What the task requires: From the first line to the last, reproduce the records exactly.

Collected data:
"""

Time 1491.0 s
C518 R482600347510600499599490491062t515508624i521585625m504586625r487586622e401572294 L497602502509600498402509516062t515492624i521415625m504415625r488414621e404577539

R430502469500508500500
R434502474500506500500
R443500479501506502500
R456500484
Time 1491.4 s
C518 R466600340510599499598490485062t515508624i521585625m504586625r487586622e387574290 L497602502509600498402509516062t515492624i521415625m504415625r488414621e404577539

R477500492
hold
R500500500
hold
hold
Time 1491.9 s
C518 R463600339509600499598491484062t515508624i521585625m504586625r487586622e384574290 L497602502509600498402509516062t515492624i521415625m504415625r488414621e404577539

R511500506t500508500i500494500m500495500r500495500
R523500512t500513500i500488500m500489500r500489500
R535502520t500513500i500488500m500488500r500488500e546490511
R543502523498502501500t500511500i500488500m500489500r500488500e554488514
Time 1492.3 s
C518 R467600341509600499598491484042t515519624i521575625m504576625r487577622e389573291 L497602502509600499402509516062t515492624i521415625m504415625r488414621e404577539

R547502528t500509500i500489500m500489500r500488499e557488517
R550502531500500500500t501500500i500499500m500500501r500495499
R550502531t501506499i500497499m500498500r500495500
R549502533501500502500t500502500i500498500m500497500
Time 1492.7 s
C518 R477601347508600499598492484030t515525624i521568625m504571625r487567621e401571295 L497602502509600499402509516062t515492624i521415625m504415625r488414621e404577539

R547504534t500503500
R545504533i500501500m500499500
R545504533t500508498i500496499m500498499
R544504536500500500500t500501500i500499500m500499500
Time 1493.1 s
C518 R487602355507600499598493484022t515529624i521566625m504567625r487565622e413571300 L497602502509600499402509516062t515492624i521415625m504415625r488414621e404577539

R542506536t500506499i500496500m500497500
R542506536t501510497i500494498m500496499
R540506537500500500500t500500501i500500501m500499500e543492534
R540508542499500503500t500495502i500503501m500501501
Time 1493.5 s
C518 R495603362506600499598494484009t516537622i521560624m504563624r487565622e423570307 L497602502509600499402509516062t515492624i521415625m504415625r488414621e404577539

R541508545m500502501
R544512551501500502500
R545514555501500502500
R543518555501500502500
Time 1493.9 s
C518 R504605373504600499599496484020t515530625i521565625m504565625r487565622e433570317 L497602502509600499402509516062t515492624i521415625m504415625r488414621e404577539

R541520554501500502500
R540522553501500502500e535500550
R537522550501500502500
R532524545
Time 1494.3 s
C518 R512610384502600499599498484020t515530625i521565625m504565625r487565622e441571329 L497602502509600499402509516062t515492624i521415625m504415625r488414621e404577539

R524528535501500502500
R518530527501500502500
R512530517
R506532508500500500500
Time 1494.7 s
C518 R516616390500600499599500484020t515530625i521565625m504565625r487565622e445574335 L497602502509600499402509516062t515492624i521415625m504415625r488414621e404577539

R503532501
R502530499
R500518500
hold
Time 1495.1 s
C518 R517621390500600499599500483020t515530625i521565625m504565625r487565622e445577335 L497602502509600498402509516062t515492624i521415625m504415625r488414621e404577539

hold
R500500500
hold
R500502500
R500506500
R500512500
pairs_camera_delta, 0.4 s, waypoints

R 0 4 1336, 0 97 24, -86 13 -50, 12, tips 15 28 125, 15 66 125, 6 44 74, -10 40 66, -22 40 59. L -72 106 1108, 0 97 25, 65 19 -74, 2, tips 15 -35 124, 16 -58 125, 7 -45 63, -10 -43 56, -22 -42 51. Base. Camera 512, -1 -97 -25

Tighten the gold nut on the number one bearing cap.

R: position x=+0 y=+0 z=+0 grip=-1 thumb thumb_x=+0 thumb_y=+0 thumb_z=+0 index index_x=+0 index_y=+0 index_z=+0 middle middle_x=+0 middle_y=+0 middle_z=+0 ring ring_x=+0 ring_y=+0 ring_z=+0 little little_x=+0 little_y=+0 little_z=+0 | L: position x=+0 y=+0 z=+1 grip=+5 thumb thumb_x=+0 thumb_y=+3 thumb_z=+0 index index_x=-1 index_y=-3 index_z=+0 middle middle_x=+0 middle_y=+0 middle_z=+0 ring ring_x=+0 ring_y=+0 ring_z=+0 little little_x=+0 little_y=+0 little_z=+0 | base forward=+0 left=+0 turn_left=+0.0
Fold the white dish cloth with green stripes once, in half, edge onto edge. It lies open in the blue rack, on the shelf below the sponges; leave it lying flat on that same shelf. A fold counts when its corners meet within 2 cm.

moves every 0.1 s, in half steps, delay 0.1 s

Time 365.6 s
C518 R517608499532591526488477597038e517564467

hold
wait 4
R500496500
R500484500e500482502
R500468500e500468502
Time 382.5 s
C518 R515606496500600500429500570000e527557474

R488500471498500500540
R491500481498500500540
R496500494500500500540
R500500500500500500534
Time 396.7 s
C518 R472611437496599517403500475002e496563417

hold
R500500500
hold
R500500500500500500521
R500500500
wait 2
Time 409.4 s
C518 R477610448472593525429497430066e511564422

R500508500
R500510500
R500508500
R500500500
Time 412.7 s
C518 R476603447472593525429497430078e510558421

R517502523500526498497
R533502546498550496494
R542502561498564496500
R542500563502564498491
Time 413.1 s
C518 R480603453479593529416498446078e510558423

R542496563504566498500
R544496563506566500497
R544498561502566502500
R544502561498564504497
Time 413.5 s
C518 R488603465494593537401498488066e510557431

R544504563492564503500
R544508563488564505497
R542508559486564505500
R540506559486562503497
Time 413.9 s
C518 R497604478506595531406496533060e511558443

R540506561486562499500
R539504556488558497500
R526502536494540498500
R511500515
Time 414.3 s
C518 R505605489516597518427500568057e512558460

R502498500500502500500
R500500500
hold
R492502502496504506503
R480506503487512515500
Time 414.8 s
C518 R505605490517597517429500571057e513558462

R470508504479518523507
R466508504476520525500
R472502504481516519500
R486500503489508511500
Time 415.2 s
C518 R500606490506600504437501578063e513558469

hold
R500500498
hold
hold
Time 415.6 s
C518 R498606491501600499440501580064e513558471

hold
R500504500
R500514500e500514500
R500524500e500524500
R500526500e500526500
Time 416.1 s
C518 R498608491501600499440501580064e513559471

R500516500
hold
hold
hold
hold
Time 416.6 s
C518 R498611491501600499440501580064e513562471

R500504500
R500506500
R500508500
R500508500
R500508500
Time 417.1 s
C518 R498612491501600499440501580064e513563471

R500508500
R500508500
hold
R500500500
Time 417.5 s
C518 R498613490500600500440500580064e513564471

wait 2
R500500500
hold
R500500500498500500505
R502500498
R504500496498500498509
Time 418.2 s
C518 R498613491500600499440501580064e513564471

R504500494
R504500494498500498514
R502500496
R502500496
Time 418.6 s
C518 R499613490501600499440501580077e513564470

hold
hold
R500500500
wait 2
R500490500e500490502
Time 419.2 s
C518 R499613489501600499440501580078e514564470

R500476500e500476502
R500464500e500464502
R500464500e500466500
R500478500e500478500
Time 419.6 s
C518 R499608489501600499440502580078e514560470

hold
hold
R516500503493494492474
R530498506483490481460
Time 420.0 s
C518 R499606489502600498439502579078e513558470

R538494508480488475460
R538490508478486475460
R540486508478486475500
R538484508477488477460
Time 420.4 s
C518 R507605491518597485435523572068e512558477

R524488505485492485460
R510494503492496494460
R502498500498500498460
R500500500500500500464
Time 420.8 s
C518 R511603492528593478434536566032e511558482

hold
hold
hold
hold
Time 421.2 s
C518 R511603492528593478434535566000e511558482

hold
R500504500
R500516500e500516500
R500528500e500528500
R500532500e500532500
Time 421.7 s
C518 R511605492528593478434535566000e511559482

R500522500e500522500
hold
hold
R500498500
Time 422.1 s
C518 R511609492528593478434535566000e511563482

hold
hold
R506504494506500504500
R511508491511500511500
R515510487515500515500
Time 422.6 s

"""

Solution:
Time 1491.0 s
C518 R482600347510600499599490491062t515508624i521585625m504586625r487586622e401572294 L497602502509600498402509516062t515492624i521415625m504415625r488414621e404577539

R430502469500508500500
R434502474500506500500
R443500479501506502500
R456500484
Time 1491.4 s
C518 R466600340510599499598490485062t515508624i521585625m504586625r487586622e387574290 L497602502509600498402509516062t515492624i521415625m504415625r488414621e404577539

R477500492
hold
R500500500
hold
hold
Time 1491.9 s
C518 R463600339509600499598491484062t515508624i521585625m504586625r487586622e384574290 L497602502509600498402509516062t515492624i521415625m504415625r488414621e404577539

R511500506t500508500i500494500m500495500r500495500
R523500512t500513500i500488500m500489500r500489500
R535502520t500513500i500488500m500488500r500488500e546490511
R543502523498502501500t500511500i500488500m500489500r500488500e554488514
Time 1492.3 s
C518 R467600341509600499598491484042t515519624i521575625m504576625r487577622e389573291 L497602502509600499402509516062t515492624i521415625m504415625r488414621e404577539

R547502528t500509500i500489500m500489500r500488499e557488517
R550502531500500500500t501500500i500499500m500500501r500495499
R550502531t501506499i500497499m500498500r500495500
R549502533501500502500t500502500i500498500m500497500
Time 1492.7 s
C518 R477601347508600499598492484030t515525624i521568625m504571625r487567621e401571295 L497602502509600499402509516062t515492624i521415625m504415625r488414621e404577539

R547504534t500503500
R545504533i500501500m500499500
R545504533t500508498i500496499m500498499
R544504536500500500500t500501500i500499500m500499500
Time 1493.1 s
C518 R487602355507600499598493484022t515529624i521566625m504567625r487565622e413571300 L497602502509600499402509516062t515492624i521415625m504415625r488414621e404577539

R542506536t500506499i500496500m500497500
R542506536t501510497i500494498m500496499
R540506537500500500500t500500501i500500501m500499500e543492534
R540508542499500503500t500495502i500503501m500501501
Time 1493.5 s
C518 R495603362506600499598494484009t516537622i521560624m504563624r487565622e423570307 L497602502509600499402509516062t515492624i521415625m504415625r488414621e404577539

R541508545m500502501
R544512551501500502500
R545514555501500502500
R543518555501500502500
Time 1493.9 s
C518 R504605373504600499599496484020t515530625i521565625m504565625r487565622e433570317 L497602502509600499402509516062t515492624i521415625m504415625r488414621e404577539

R541520554501500502500
R540522553501500502500e535500550
R537522550501500502500
R532524545
Time 1494.3 s
C518 R512610384502600499599498484020t515530625i521565625m504565625r487565622e441571329 L497602502509600499402509516062t515492624i521415625m504415625r488414621e404577539

R524528535501500502500
R518530527501500502500
R512530517
R506532508500500500500
Time 1494.7 s
C518 R516616390500600499599500484020t515530625i521565625m504565625r487565622e445574335 L497602502509600499402509516062t515492624i521415625m504415625r488414621e404577539

R503532501
R502530499
R500518500
hold
Time 1495.1 s
C518 R517621390500600499599500483020t515530625i521565625m504565625r487565622e445577335 L497602502509600498402509516062t515492624i521415625m504415625r488414621e404577539

hold
R500500500
hold
R500502500
R500506500
R500512500
pairs_camera_delta, 0.4 s, waypoints

R 0 4 1336, 0 97 24, -86 13 -50, 12, tips 15 28 125, 15 66 125, 6 44 74, -10 40 66, -22 40 59. L -72 106 1108, 0 97 25, 65 19 -74, 2, tips 15 -35 124, 16 -58 125, 7 -45 63, -10 -43 56, -22 -42 51. Base. Camera 512, -1 -97 -25

Tighten the gold nut on the number one bearing cap.

R: position x=+0 y=+0 z=+0 grip=-1 thumb thumb_x=+0 thumb_y=+0 thumb_z=+0 index index_x=+0 index_y=+0 index_z=+0 middle middle_x=+0 middle_y=+0 middle_z=+0 ring ring_x=+0 ring_y=+0 ring_z=+0 little little_x=+0 little_y=+0 little_z=+0 | L: position x=+0 y=+0 z=+1 grip=+5 thumb thumb_x=+0 thumb_y=+3 thumb_z=+0 index index_x=-1 index_y=-3 index_z=+0 middle middle_x=+0 middle_y=+0 middle_z=+0 ring ring_x=+0 ring_y=+0 ring_z=+0 little little_x=+0 little_y=+0 little_z=+0 | base forward=+0 left=+0 turn_left=+0.0
Fold the white dish cloth with green stripes once, in half, edge onto edge. It lies open in the blue rack, on the shelf below the sponges; leave it lying flat on that same shelf. A fold counts when its corners meet within 2 cm.

moves every 0.1 s, in half steps, delay 0.1 s

Time 365.6 s
C518 R517608499532591526488477597038e517564467

hold
wait 4
R500496500
R500484500e500482502
R500468500e500468502
Time 382.5 s
C518 R515606496500600500429500570000e527557474

R488500471498500500540
R491500481498500500540
R496500494500500500540
R500500500500500500534
Time 396.7 s
C518 R472611437496599517403500475002e496563417

hold
R500500500
hold
R500500500500500500521
R500500500
wait 2
Time 409.4 s
C518 R477610448472593525429497430066e511564422

R500508500
R500510500
R500508500
R500500500
Time 412.7 s
C518 R476603447472593525429497430078e510558421

R517502523500526498497
R533502546498550496494
R542502561498564496500
R542500563502564498491
Time 413.1 s
C518 R480603453479593529416498446078e510558423

R542496563504566498500
R544496563506566500497
R544498561502566502500
R544502561498564504497
Time 413.5 s
C518 R488603465494593537401498488066e510557431

R544504563492564503500
R544508563488564505497
R542508559486564505500
R540506559486562503497
Time 413.9 s
C518 R497604478506595531406496533060e511558443

R540506561486562499500
R539504556488558497500
R526502536494540498500
R511500515
Time 414.3 s
C518 R505605489516597518427500568057e512558460

R502498500500502500500
R500500500
hold
R492502502496504506503
R480506503487512515500
Time 414.8 s
C518 R505605490517597517429500571057e513558462

R470508504479518523507
R466508504476520525500
R472502504481516519500
R486500503489508511500
Time 415.2 s
C518 R500606490506600504437501578063e513558469

hold
R500500498
hold
hold
Time 415.6 s
C518 R498606491501600499440501580064e513558471

hold
R500504500
R500514500e500514500
R500524500e500524500
R500526500e500526500
Time 416.1 s
C518 R498608491501600499440501580064e513559471

R500516500
hold
hold
hold
hold
Time 416.6 s
C518 R498611491501600499440501580064e513562471

R500504500
R500506500
R500508500
R500508500
R500508500
Time 417.1 s
C518 R498612491501600499440501580064e513563471

R500508500
R500508500
hold
R500500500
Time 417.5 s
C518 R498613490500600500440500580064e513564471

wait 2
R500500500
hold
R500500500498500500505
R502500498
R504500496498500498509
Time 418.2 s
C518 R498613491500600499440501580064e513564471

R504500494
R504500494498500498514
R502500496
R502500496
Time 418.6 s
C518 R499613490501600499440501580077e513564470

hold
hold
R500500500
wait 2
R500490500e500490502
Time 419.2 s
C518 R499613489501600499440501580078e514564470

R500476500e500476502
R500464500e500464502
R500464500e500466500
R500478500e500478500
Time 419.6 s
C518 R499608489501600499440502580078e514560470

hold
hold
R516500503493494492474
R530498506483490481460
Time 420.0 s
C518 R499606489502600498439502579078e513558470

R538494508480488475460
R538490508478486475460
R540486508478486475500
R538484508477488477460
Time 420.4 s
C518 R507605491518597485435523572068e512558477

R524488505485492485460
R510494503492496494460
R502498500498500498460
R500500500500500500464
Time 420.8 s
C518 R511603492528593478434536566032e511558482

hold
hold
hold
hold
Time 421.2 s
C518 R511603492528593478434535566000e511558482

hold
R500504500
R500516500e500516500
R500528500e500528500
R500532500e500532500
Time 421.7 s
C518 R511605492528593478434535566000e511559482

R500522500e500522500
hold
hold
R500498500
Time 422.1 s
C518 R511609492528593478434535566000e511563482

hold
hold
R506504494506500504500
R511508491511500511500
R515510487515500515500
Time 422.6 s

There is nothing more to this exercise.